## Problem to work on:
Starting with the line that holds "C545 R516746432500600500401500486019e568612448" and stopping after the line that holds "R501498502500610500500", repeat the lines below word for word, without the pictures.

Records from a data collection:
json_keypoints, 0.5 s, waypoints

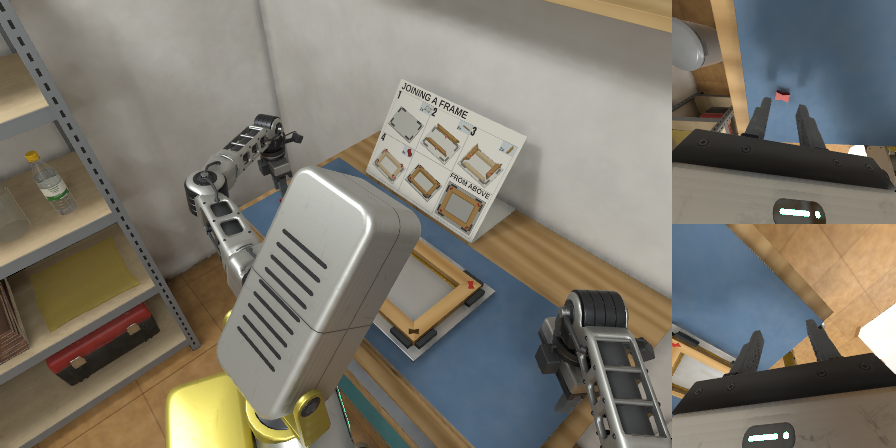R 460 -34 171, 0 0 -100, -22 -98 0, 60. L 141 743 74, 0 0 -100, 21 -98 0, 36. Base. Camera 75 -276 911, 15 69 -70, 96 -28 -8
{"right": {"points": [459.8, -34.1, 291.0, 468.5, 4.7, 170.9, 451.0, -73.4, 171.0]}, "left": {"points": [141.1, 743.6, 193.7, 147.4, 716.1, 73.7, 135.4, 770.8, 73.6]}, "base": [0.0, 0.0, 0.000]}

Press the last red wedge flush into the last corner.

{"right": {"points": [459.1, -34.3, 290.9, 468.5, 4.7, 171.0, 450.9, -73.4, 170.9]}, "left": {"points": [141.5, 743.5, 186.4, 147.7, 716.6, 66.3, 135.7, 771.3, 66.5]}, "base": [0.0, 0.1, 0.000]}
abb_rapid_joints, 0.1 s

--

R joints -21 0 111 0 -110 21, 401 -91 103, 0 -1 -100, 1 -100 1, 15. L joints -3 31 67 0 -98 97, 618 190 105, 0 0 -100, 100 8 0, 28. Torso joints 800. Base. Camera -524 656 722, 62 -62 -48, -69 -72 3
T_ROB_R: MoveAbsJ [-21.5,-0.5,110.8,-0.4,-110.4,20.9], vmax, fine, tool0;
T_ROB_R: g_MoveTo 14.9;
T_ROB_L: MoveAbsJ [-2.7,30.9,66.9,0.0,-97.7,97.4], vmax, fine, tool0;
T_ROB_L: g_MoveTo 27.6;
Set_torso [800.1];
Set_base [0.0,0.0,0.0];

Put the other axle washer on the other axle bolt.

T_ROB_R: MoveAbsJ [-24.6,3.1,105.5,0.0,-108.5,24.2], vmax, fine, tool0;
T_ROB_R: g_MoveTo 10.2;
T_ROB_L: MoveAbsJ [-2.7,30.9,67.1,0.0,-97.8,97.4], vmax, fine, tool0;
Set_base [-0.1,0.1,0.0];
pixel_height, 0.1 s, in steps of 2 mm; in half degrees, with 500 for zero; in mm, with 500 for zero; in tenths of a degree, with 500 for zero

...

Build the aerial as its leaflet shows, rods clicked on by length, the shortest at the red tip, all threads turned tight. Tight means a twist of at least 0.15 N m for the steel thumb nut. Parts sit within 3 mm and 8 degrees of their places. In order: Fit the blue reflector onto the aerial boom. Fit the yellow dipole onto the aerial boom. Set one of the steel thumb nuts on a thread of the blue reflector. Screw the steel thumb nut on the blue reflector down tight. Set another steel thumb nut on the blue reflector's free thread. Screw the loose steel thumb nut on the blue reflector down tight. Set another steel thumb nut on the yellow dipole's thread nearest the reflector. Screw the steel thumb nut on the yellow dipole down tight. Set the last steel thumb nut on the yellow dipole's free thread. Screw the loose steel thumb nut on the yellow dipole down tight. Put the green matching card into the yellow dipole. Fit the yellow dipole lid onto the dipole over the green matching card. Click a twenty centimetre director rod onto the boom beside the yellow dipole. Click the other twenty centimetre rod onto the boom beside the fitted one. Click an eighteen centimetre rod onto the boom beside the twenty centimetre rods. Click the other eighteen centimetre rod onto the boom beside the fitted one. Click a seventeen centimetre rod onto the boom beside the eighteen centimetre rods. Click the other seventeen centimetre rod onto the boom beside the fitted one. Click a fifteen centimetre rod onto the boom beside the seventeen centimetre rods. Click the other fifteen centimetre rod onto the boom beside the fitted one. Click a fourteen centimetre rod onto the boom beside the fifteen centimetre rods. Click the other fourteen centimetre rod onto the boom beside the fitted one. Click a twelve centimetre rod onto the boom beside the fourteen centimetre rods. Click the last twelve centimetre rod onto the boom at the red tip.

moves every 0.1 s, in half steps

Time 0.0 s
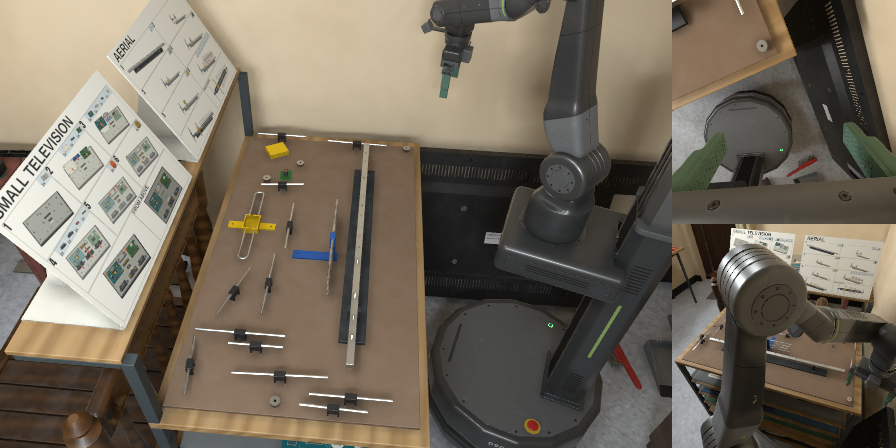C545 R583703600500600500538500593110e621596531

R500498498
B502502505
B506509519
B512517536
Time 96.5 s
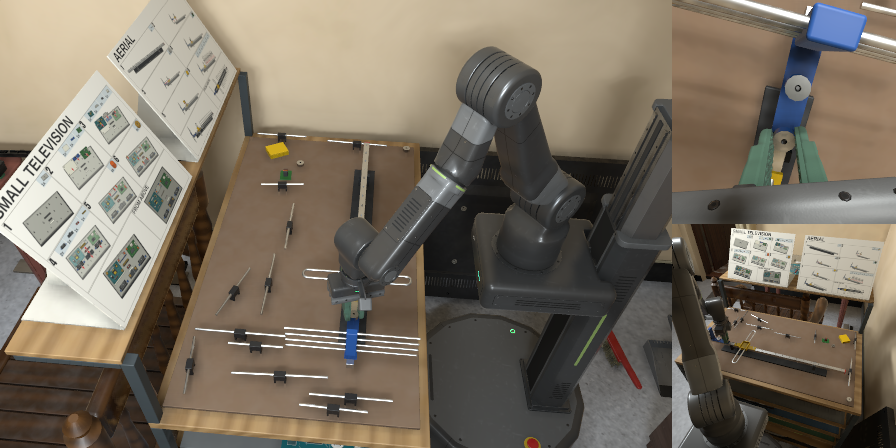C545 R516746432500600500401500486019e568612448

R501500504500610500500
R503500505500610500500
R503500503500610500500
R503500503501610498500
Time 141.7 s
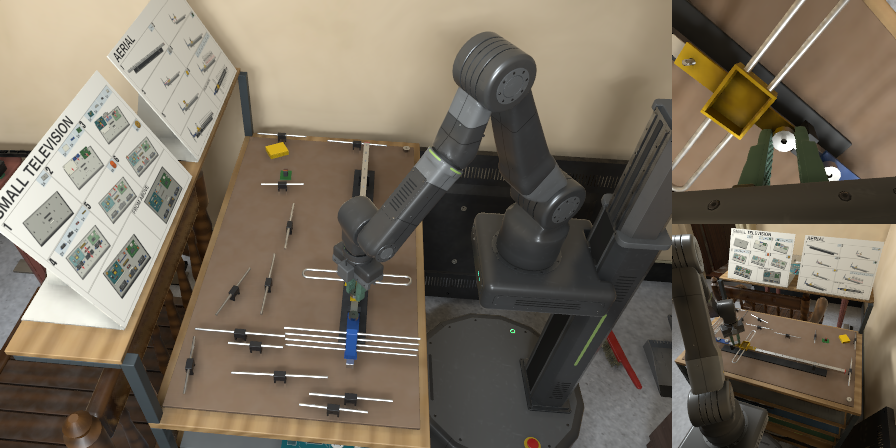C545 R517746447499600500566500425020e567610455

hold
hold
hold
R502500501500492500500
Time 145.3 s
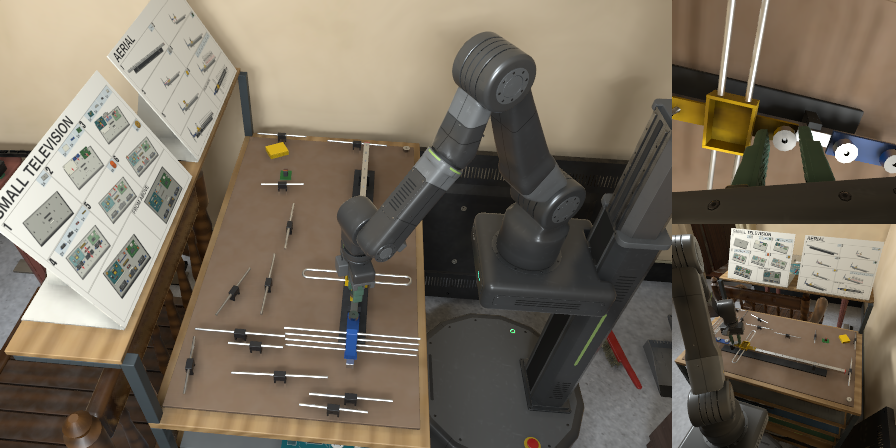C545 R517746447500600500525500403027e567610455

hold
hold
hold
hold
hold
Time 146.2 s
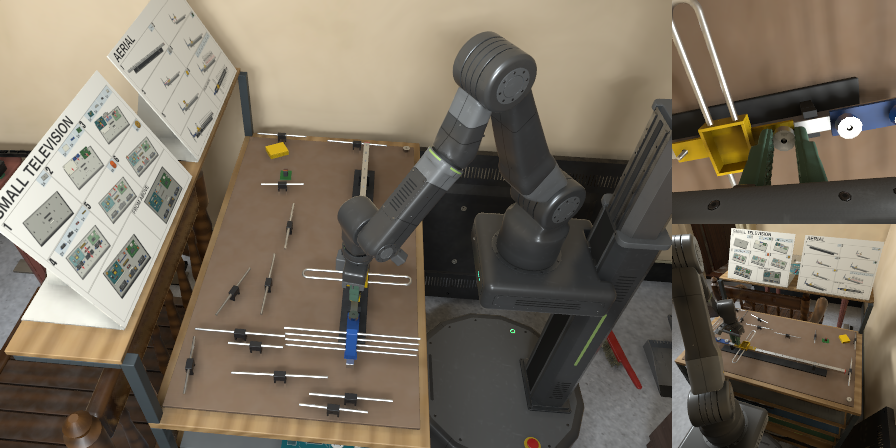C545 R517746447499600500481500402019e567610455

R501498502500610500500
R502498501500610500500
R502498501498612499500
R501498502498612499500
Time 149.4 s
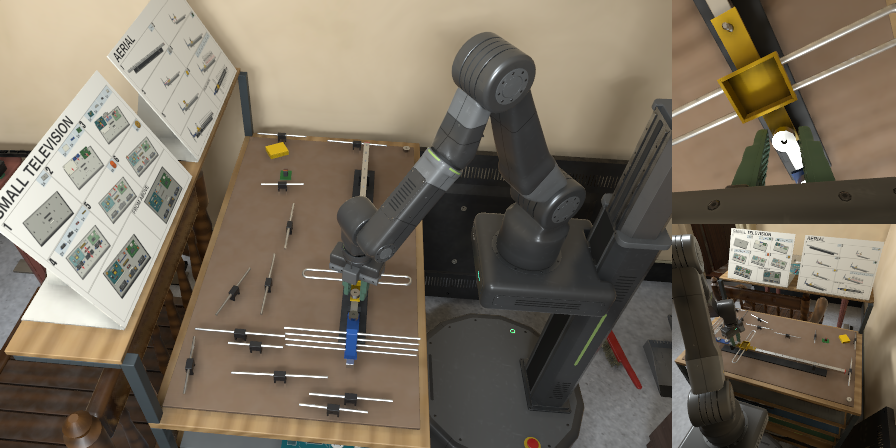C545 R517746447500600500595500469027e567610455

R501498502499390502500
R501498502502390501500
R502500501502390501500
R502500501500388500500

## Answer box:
C545 R516746432500600500401500486019e568612448

R501500504500610500500
R503500505500610500500
R503500503500610500500
R503500503501610498500
Time 141.7 s
C545 R517746447499600500566500425020e567610455

hold
hold
hold
R502500501500492500500
Time 145.3 s
C545 R517746447500600500525500403027e567610455

hold
hold
hold
hold
hold
Time 146.2 s
C545 R517746447499600500481500402019e567610455

R501498502500610500500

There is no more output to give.